Types of Home Mortgage Insurance Policies Available
Like most major investments you are going to need to have insurance when you take out a mortgage. However in this case the insurance isn't to protect you, it is to protect the lender. Whether you need insurance on your mortgage will be determined by how large a down payment you can make. If it is at all possible you should try to put down enough money to avoid having to pay the insurance.
In almost all cases you are going to have to pay mortgage insurance if you have less than twenty percent to put towards the down payment. This is because of the risk of default on the mortgage to make sure that the lender gets paid in full. The borrower will take out the insurance and pay the premiums and they lender will be listed as a beneficiary. There are rare cases where this won't be required if put down less than twenty percent but it almost always comes at the price of a higher interest rate, hardly a good trade.
When it comes to mortgage insurance you have a few different options depending on your situation. The professionals at Aurora Loan Servicing can help you determine which is best for you. Ideally you are going to want to pay as little as possible for this so it does pay to shop around. In particular for some people there are special programs in place to help keep the costs down, you are going to want to to find out if you qualify for one of these.

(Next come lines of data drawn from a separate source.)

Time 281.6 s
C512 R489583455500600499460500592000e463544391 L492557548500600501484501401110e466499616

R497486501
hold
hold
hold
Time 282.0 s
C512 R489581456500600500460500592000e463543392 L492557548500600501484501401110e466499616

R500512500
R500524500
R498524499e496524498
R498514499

The most common form of mortgage insurance, is private insurance. This is done through a private insurance company. In this case rates are going to vary so you are going to want to shop around. One option that may be able to save you money if you are a veteran is a the mortgage insurance offered by Veterans Affairs. This will be available at a much lower rate to qualified veterans. If you have an FHA loan the insurance will be provided automatically by the FHA. Again this will be at lower rates than you would get if you had to go through a private company.

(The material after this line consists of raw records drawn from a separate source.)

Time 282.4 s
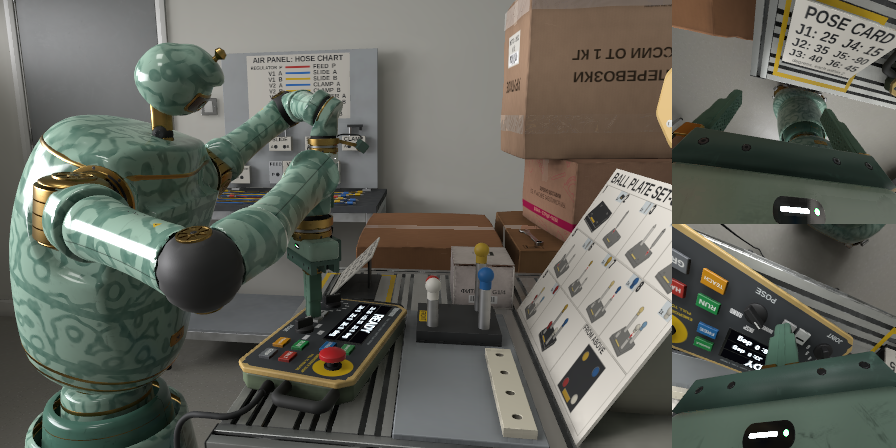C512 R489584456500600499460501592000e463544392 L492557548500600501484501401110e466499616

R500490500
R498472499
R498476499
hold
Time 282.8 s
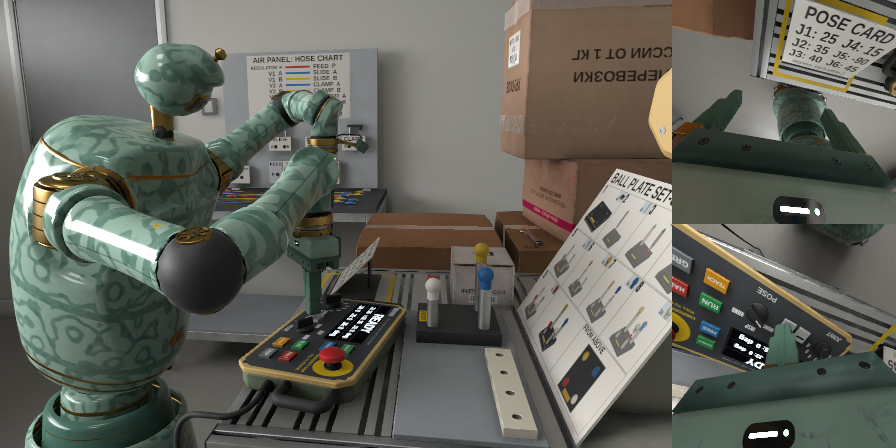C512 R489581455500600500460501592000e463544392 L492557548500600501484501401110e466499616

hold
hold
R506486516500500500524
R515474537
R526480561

One important thing to keep in mind about mortgage insurance is that as you build up equity in your home you will reach the point where you no longer need the coverage. When this happens you are going to want to make sure that you stop paying. In the case of FHA loans this will happen automatically when you cross over a certain threshold. In other cases you are going to have to know when you have reached the point that you no longer have to pay the insurance. In many cases it will be necessary to refinance the mortgage just to get rid of the insurance. It is almost always worthwhile to do this since the cost of the insurance can be quite high.